The Vision of Don Roderick is a poem in Spenserian stanzas by Sir Walter Scott, published in 1811. It celebrated the recent victories of the Duke of Wellington during the Peninsular War, and proceeds of its sale were to raise funds for Portugal.

==Background==
The Vision of Don Roderick is based on an account given by Ginés Pérez de Hita of a legendary consultation of an oracle by the last Visigothic King of Spain, Roderic, around 711: this had been a favourite of Scott's since his boyhood when he had based a four-book poem, The Conquest of Granada, on it. On 30 April 1811 Scott wrote from Ashiestiel to Lady Abercorn that he had retired to the country to compose a poem in aid of "the suffering Portuguese", and that James Ballantyne and his brother had generously promised him a hundred guineas (£105). A week later he was busy with the composition and planned on completion to send the manuscript to William Erskine for vetting before it was printed. On 12 May he was able to inform James Ballantyne: "A great deal of the poem is finishd at least in dead colours as the painters say for it wants much touching", and the correction was almost complete by the 25th.

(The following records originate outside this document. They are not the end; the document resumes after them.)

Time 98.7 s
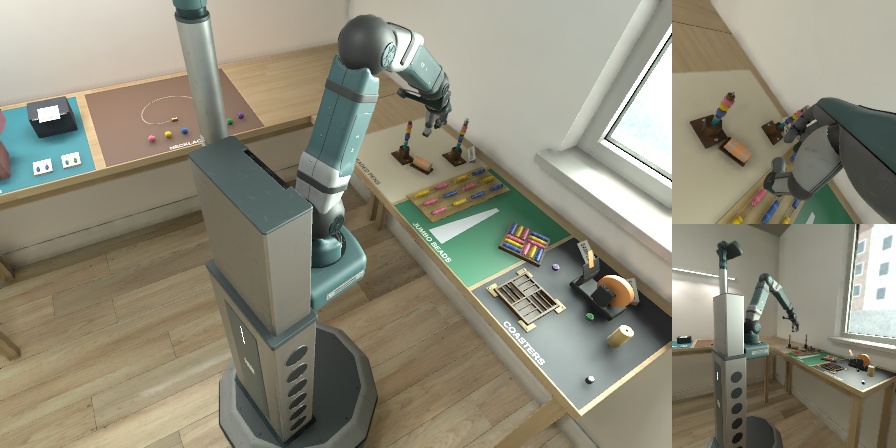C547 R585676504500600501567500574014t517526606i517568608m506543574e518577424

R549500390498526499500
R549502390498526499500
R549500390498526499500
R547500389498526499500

Overall, Scott seems to have found the task of composition rather burdensome.

==Summary==
Don Roderick, camped outside of Toledo, ponders the outcome of his campaign against the Moors. After confession, he demands that the prelate lead him to a certain sealed chamber, known to be enchanted, which according to legend would reveal the future — but only to the "last" King of Spain.

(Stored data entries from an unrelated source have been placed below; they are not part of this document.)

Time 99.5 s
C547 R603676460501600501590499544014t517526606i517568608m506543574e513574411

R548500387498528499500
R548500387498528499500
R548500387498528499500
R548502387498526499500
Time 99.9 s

When the chamber is opened, the king and prelate find themselves in a vast marble hall, with two giant bronze statues standing on either side. The left-hand giant carries a scythe and an hourglass, and the right-hand giant carries a mace. The hourglass runs out almost immediately after their entrance, and the other giant turns and demolishes the far wall with his mace, revealing a magic panorama.

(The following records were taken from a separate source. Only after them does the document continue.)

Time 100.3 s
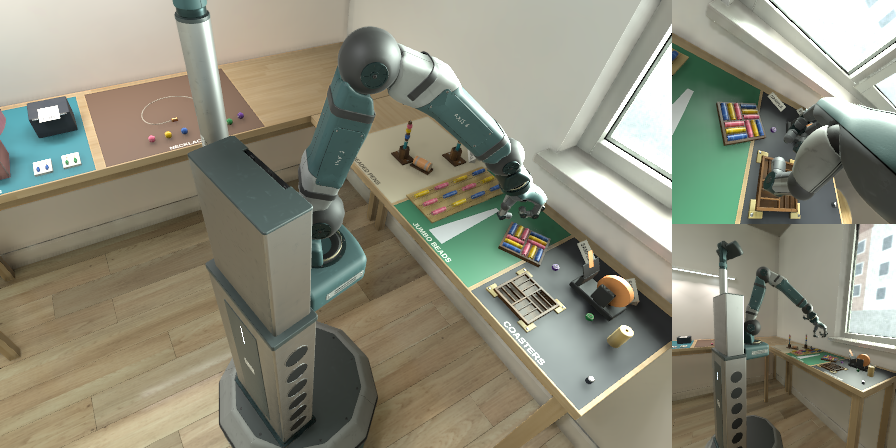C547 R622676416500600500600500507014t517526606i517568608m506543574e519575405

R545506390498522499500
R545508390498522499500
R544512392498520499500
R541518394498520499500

The panorama depicts various phases in the future of Spain: first, the conquest by the Moors; second, the Spanish Inquisition; third, the conquest by Napoleon I of France, and the arrival of British forces to liberate the country. Such sweep fits with Scott's political agenda.

==Editions==
The Vision of Don Roderick was published on 2 July 1811 in Edinburgh by John Ballantyne and Co., and later in the month in London by Longman, Hurst, Rees, Orme, and Brown. The price was 15s (75p). A second edition with the same date was published on 1 January 1812 in Edinburgh, and two further editions appeared in 1815 and 1821.

A critical edition is due to appear in Volume 5 of The Edinburgh Edition of Walter Scott's Poetry published by Edinburgh University Press.

==Reception==
Don Roderick was generally reckoned greatly inferior to its predecessors by most reviewers. Francis Jeffrey in The Edinburgh Review is typical with his verdict that Scott 'has fewer new images than in his other poetry,—his tone is less natural and varied,—and he moves, upon the whole, with a slower and more laborious pace'. The general conception of the poem was regarded as unfortunate, though there was some praise for Scott's aim to produce an elevated national work.